The proof herein supports the claim for compensation and shows that the accident in question arose out of and in the course of claimant’s employment by the State; that both claimant and respondent at the time were operating within the terms of the Workmen’s Compensation Act; that claimant sustained an accidental injury on June 2, 1931 when he slipped on the tile floor in the bakery at the Kankakee State Hospital, striking his left shin against the sharp corner of a wooden step causing an abrasion and bruise thereof. The injury was reported to Dr. Francis J. Sullivan, a member of the Kankakee State Hospital staff. He thereafter received treatment from Dr. Sullivan and another attendant, and as the leg began to swell he was confined to his home. About the *167middle of August claimant worked for approximately three weeks at Walnut Grove as a chef, but as the wound reopened and the leg again began to swell he was unable to work until April 1, 1932.

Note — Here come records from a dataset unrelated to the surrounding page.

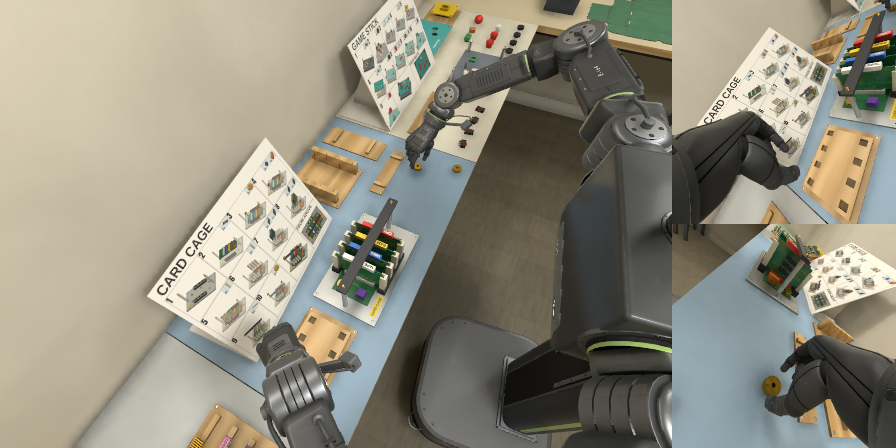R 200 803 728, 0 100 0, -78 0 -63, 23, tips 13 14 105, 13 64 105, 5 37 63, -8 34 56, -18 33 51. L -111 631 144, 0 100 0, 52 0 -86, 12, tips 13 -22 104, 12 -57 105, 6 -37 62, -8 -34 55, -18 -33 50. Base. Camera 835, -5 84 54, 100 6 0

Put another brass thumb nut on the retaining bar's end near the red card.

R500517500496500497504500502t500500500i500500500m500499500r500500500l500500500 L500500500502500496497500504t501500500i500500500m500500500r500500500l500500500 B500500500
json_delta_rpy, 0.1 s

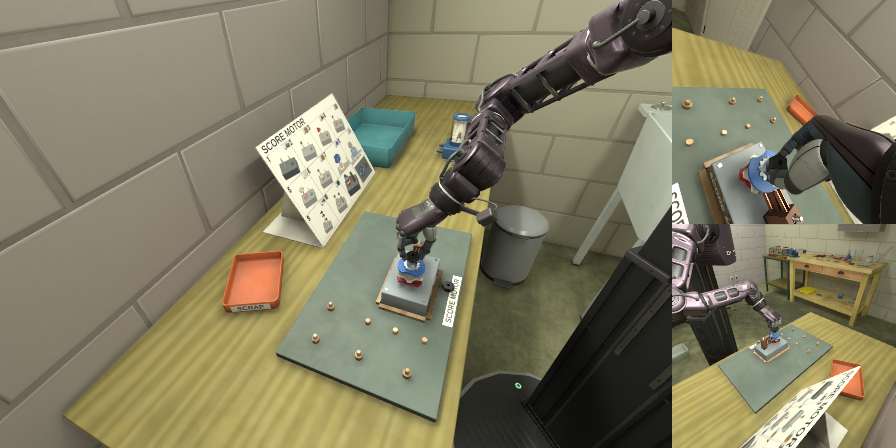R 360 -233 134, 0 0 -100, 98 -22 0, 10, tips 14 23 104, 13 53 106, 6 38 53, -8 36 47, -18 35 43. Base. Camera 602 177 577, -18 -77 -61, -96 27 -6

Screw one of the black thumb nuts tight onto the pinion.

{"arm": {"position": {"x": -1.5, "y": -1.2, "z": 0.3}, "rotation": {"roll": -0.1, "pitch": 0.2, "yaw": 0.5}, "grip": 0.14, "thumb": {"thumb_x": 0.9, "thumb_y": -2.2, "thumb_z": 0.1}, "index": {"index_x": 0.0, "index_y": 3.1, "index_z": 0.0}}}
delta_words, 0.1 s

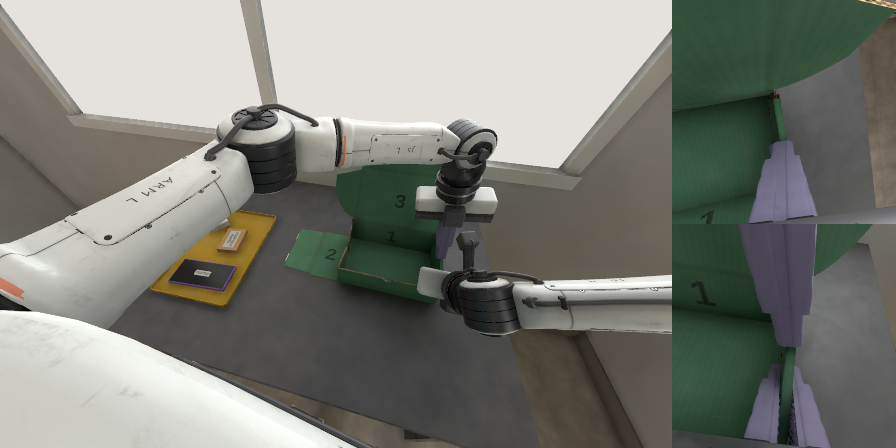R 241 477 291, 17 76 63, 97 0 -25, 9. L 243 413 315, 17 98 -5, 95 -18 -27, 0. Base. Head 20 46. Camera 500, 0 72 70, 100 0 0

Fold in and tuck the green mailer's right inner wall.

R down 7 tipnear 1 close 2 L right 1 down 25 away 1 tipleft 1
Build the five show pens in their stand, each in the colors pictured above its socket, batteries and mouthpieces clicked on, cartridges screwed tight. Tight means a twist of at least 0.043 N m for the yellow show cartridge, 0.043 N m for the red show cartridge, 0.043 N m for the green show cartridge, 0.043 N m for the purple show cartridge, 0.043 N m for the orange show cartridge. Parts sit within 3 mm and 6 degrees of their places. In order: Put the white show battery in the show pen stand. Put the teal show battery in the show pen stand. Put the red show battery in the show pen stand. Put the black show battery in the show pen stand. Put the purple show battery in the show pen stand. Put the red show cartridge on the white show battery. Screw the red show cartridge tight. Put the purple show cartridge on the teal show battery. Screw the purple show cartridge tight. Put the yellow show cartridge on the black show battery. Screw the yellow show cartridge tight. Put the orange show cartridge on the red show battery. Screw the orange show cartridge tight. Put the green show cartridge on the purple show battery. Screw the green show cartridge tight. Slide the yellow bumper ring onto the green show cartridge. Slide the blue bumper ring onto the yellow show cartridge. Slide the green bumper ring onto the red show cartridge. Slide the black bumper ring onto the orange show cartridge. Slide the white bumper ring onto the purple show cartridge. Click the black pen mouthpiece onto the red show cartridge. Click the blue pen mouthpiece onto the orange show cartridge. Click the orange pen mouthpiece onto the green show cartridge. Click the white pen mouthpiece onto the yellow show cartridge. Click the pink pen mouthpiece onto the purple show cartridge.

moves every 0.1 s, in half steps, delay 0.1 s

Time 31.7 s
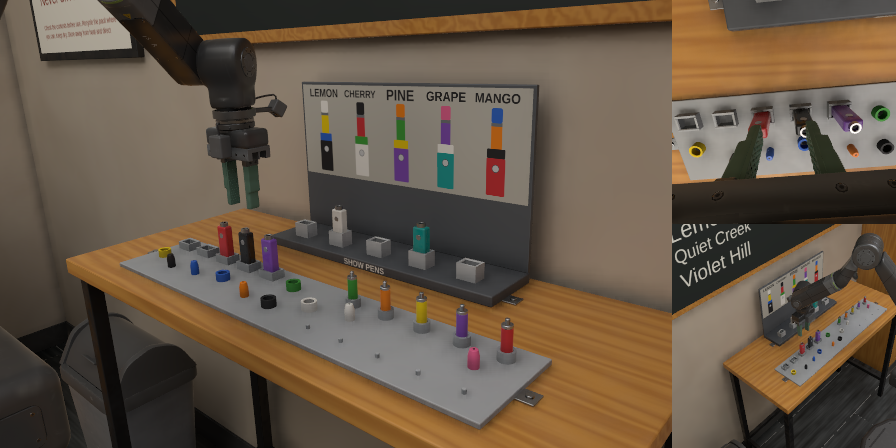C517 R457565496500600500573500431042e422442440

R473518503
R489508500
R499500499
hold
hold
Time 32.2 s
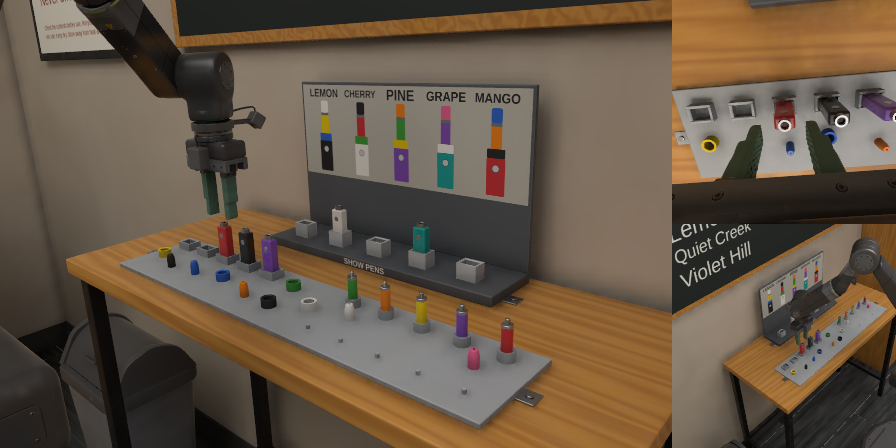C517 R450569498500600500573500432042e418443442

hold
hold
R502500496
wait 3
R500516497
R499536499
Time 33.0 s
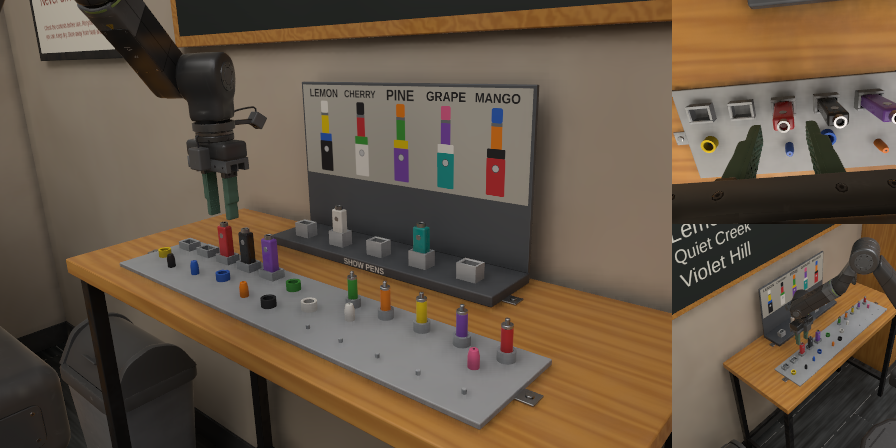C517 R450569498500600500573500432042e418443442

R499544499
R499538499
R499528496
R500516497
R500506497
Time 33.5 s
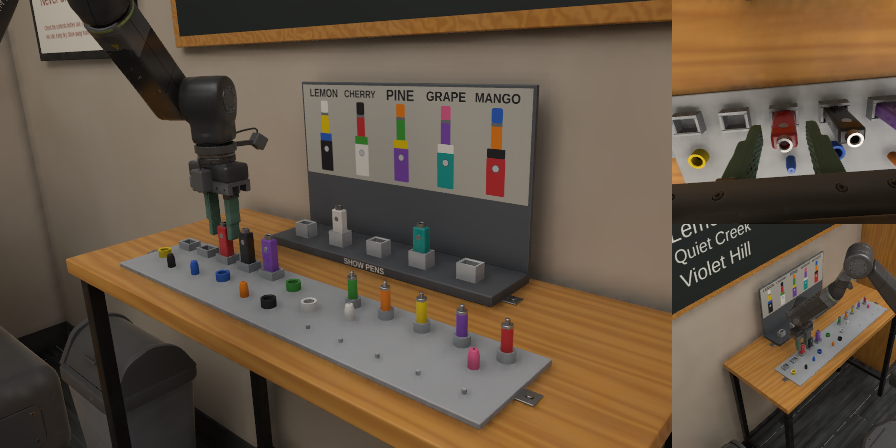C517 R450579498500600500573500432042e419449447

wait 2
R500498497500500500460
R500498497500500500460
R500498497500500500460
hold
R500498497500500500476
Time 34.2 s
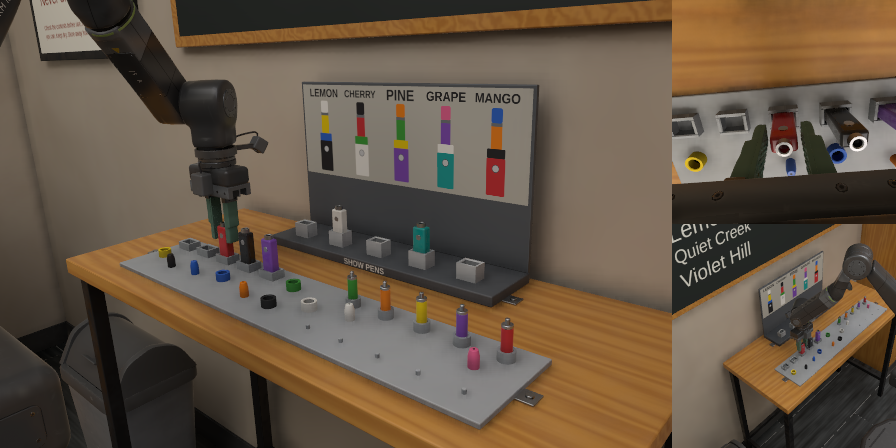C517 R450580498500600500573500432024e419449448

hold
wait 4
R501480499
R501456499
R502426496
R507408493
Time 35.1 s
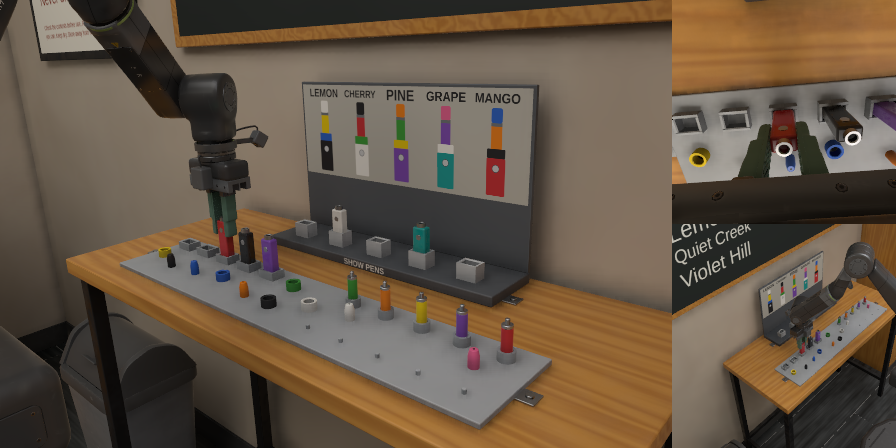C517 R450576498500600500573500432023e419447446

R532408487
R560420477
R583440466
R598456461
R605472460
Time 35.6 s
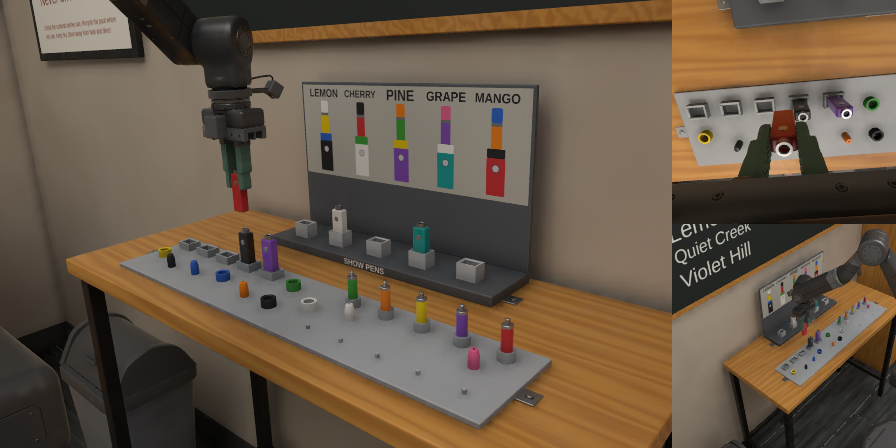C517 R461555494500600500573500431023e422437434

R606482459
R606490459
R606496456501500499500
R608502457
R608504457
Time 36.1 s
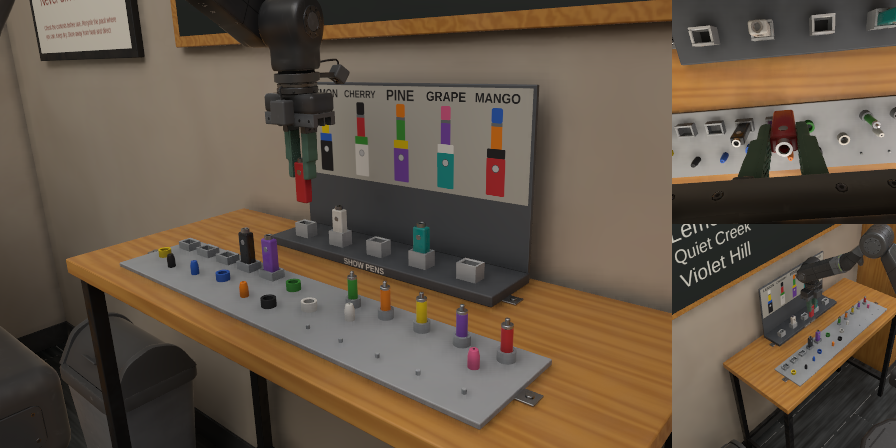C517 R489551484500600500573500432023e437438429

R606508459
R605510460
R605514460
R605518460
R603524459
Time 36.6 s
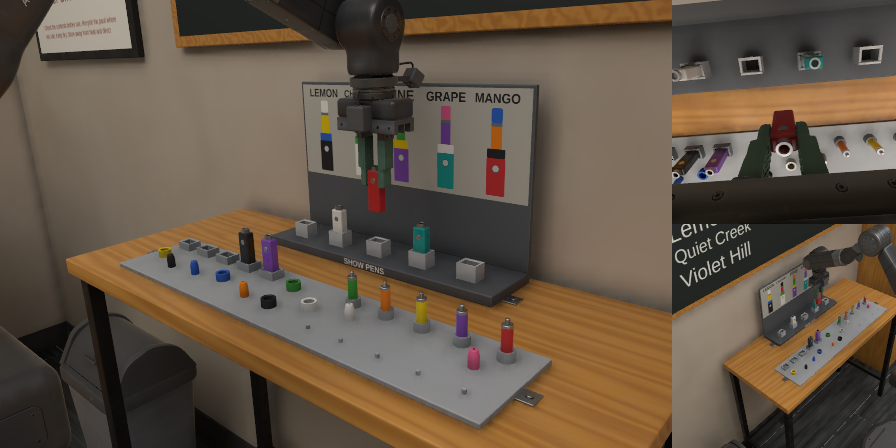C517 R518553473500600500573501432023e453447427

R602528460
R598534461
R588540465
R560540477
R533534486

Compensation' at the rate of fifteen ($15.00) dollars per week for the period between June 13,1931 and April 1,1932 — • thirty-eight and one-half (38%) weeks (omitting the three weeks that claimant worked in August) figures five hundred seventy-seven and 50/100 ($577.50) dollars. From this should be deducted one hundred seventy-four ($174.00) dollars compensation heretofore paid, leaving a balance of four hundred three and 50/100 ($403.50) dollars for temporary total disability as claimed. An award is hereby made in favor of claimant for the latter sum.

This award being subject to the provisions of an Act entitled, “An Act making an appropriation to pay compensation claims of State employees and providing for the method of payment thereof,” approved July 3, 1937 (Sess. Laws 1937, p. 83) and being, by the terms of such Act, subject to the approval of the Governor, is hereby, if and when such approval is given, made payable from the appropriation from the General Revenue Fund in the manner provided for in such Act.